Future Prospects of LLMs in Scientific Writing

In my view, the future prospects of LLMs in scientific writing hold immense potential for evolution and refinement. As these models continue to advance with new scientific knowledge, we can anticipate several developments that will shape their role in crafting precise and domain-specific content within the scientific community.

I feel that enhanced domain understanding will be a significant milestone in LLMs' trajectory. Some LLMs need help with nuances inherent to specialised fields, resulting in less accurate output. However, researchers are tirelessly working towards incorporating domain-specific knowledge into LLMs by giving them access to scientific data by RAG, through fine-tuning or pre-training on scientific corpora. This will eventually lead to LLMs better comprehending complex concepts and producing scientifically sound writing across various disciplines.

Machine learning algorithms are constantly being improved, enabling LLMs to recognise and adapt to patterns within scientific texts more effectively. As these models become adept at identifying contextual cues, citations, references, and even scientific notation, their generated content will exhibit enhanced accuracy. This progression will undoubtedly contribute to the credibility and acceptance of LLM-assisted writing among scientists and researchers.
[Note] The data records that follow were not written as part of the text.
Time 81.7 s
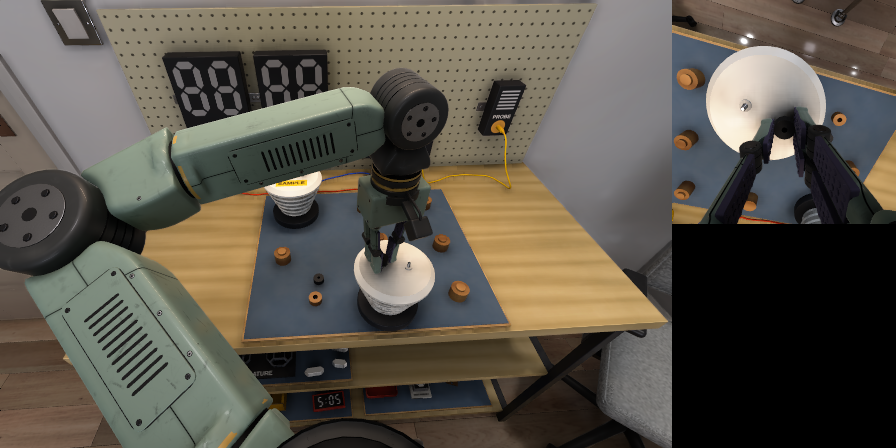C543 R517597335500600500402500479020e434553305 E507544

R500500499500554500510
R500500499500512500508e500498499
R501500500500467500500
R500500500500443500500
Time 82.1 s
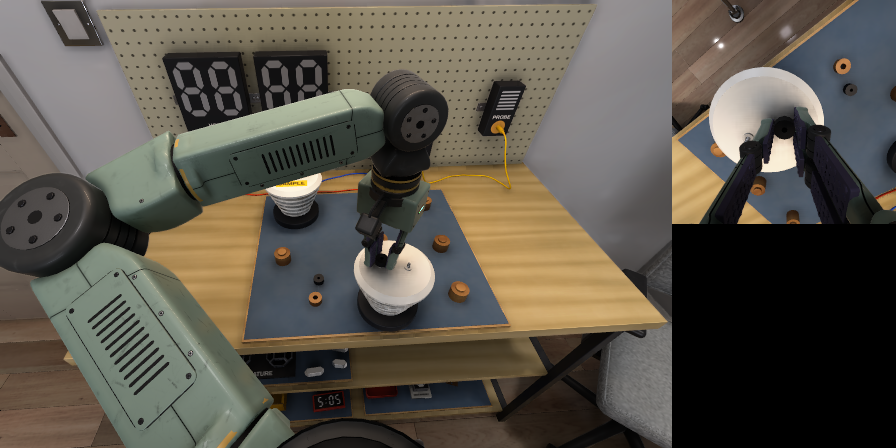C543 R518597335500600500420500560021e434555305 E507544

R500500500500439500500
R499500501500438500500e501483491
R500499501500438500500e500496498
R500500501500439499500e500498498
I think collaboration between LLM developers and the scientific community will be crucial in shaping the future of these models' application in scientific writing. Close interaction will allow researchers to identify specific challenges and requirements of various scientific domains, which can be incorporated into the models' training process. This iterative approach will ensure LLMs continually refine their capabilities, providing increasingly reliable support to scientists in their communication endeavours.

Conclusion

Using AI tools, researchers can optimise their time, streamline drafting and editing processes, reduce errors, and ultimately improve the readability and clarity of their work. Also, scientists may foster more effective communication with their peers while engaging broader audiences, ultimately expediting knowledge dissemination and accelerating scientific progress.
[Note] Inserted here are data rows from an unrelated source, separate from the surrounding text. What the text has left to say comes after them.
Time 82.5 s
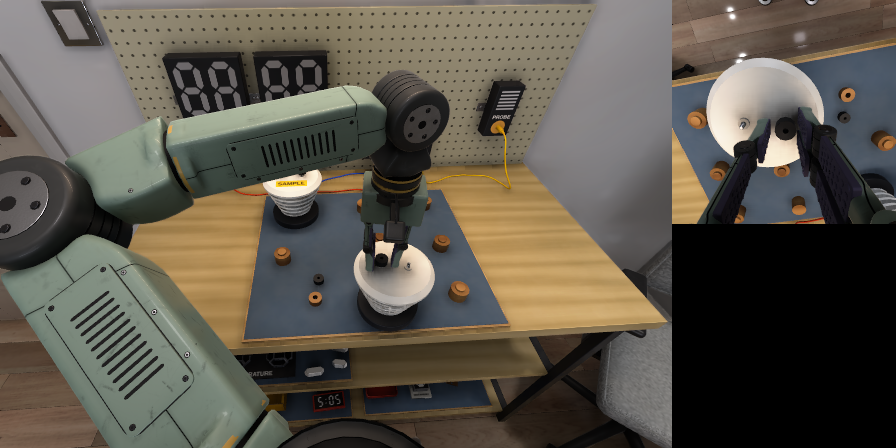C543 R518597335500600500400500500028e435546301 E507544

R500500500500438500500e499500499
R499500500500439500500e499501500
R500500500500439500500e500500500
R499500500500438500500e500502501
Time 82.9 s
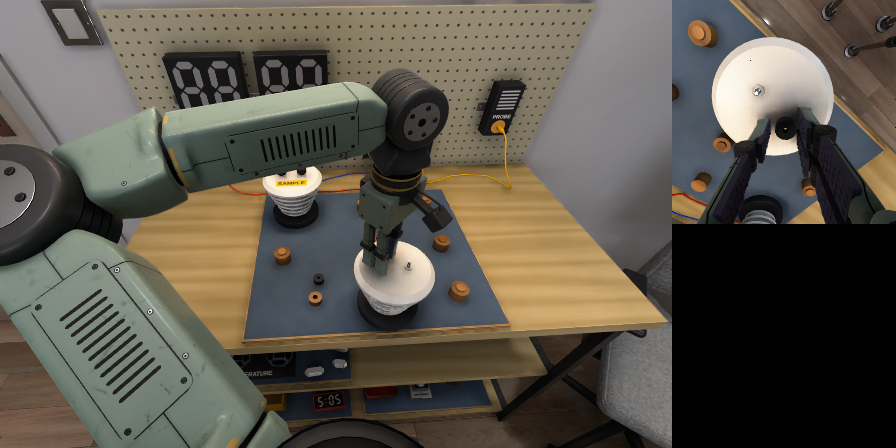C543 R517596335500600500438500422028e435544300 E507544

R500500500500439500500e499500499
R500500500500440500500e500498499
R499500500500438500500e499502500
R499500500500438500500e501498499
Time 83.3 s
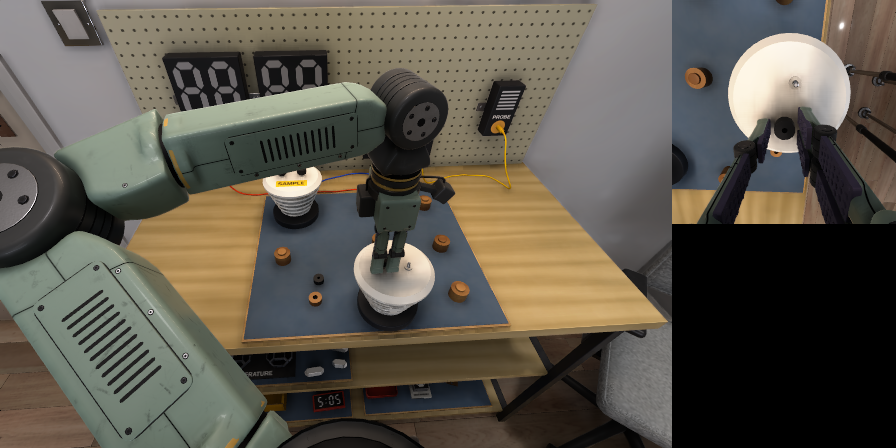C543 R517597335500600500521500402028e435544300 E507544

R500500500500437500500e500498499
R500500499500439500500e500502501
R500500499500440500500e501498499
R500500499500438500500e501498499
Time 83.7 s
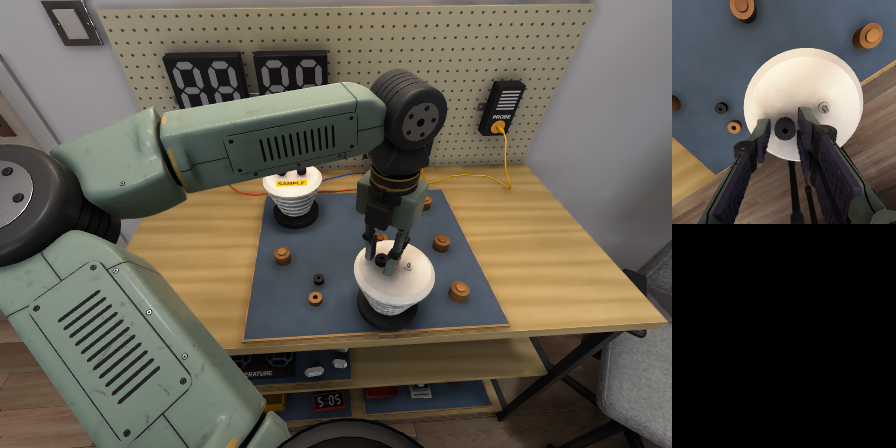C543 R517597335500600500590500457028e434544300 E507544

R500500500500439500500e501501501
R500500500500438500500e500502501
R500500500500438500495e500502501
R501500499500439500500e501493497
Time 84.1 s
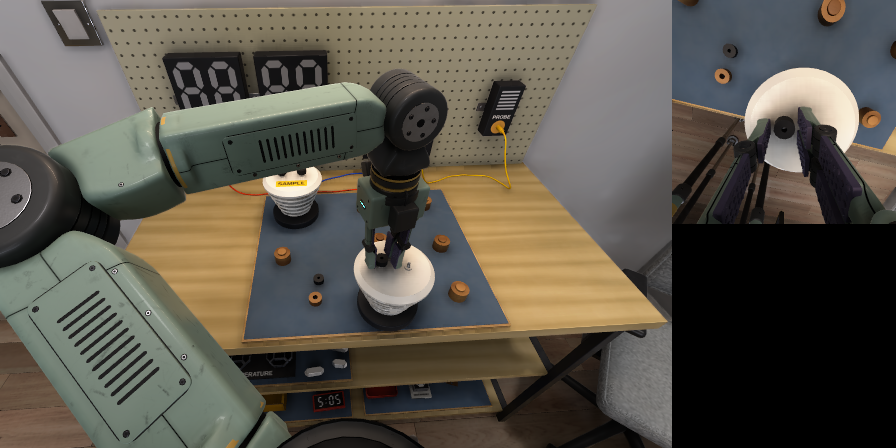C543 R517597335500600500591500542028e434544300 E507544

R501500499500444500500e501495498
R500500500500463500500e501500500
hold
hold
However, it is crucial to acknowledge the current limitations of LLMs in the scientific domain. These models require proper training on domain-specific data to perform optimally, and the quality and extent of available training material may need to be revised to maintain their generalisation capabilities. Furthermore, researchers must remain vigilant in validating LLM-generated content, especially in critical contexts such as conclusions, methodologies, or interpretations of results.
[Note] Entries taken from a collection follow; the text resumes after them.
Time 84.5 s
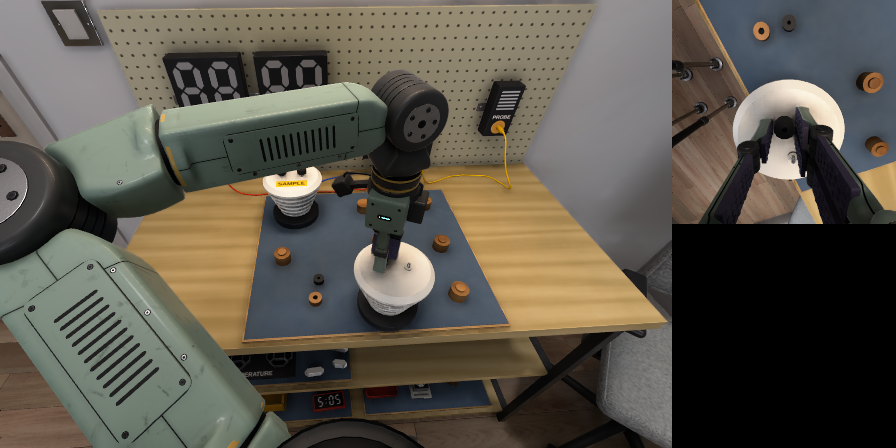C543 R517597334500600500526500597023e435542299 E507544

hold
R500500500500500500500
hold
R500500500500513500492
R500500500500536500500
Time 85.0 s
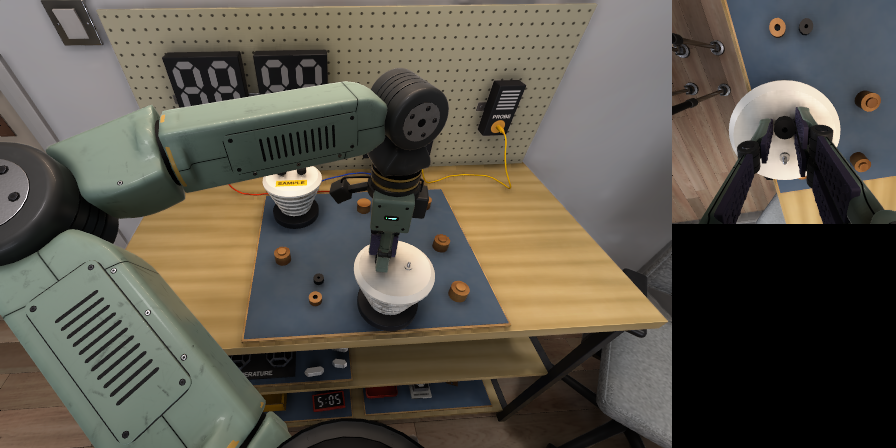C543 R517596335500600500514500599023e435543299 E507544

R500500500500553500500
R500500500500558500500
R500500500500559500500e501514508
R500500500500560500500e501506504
Embracing LLMs as complementary tools rather than substitutes for human effort is essential. Scientific writing demands critical thinking, originality, and an in-depth understanding of the underlying research, attributes that LLMs have yet to replicate fully. By skillfully integrating LLMs into their workflow, researchers can harness the potential of these AI models to augment their writing while preserving the authenticity of their scientific endeavours.

Ref

Almarie B, Teixeira PEP, Pacheco-Barrios K, Rossetti CA, Fregni F. Editorial - The Use of Large Language Models in Science: Opportunities and Challenges. Princ Pract Clin Res. 2023 Jul 10;9(1):1-4. doi: 10.21801/ppcrj.2023.91.1. PMID: 37693832; PMCID: PMC10485814.
Seckel E, Stephens BY, Rodriguez F. Ten simple rules to leverage large language models for getting grants. PLoS Comput Biol. 2024 Mar 1;20(3):e1011863. doi: 10.1371/journal.pcbi.1011863. PMID: 38427611; PMCID: PMC10906892.
Birhane, A., Kasirzadeh, A., Leslie, D. et al. Science in the age of large language models.Nat Rev Phys 5, 277–280 (2023). https://doi.org/10.1038/s42254-023-00581-4
Aydın, Ömer and Karaarslan, Enis, OpenAI ChatGPT Generated Literature Review: Digital Twin in Healthcare (December 21, 2022).